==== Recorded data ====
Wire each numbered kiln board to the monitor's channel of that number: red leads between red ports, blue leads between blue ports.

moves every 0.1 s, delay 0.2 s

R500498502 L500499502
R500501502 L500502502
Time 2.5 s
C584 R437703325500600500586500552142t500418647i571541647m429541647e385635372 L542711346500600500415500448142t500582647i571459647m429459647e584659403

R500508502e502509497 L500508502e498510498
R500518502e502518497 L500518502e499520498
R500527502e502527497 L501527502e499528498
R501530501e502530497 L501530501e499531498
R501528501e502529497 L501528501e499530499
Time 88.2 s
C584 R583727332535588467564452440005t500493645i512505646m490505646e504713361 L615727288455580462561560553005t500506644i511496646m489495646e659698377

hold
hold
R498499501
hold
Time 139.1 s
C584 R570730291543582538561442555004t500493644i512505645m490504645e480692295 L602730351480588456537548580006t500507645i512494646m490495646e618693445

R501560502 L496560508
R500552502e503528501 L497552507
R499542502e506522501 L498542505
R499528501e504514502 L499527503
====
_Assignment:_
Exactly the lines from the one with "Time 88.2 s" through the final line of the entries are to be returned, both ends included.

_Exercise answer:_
Time 88.2 s
C584 R583727332535588467564452440005t500493645i512505646m490505646e504713361 L615727288455580462561560553005t500506644i511496646m489495646e659698377

hold
hold
R498499501
hold
Time 139.1 s
C584 R570730291543582538561442555004t500493644i512505645m490504645e480692295 L602730351480588456537548580006t500507645i512494646m490495646e618693445

R501560502 L496560508
R500552502e503528501 L497552507
R499542502e506522501 L498542505
R499528501e504514502 L499527503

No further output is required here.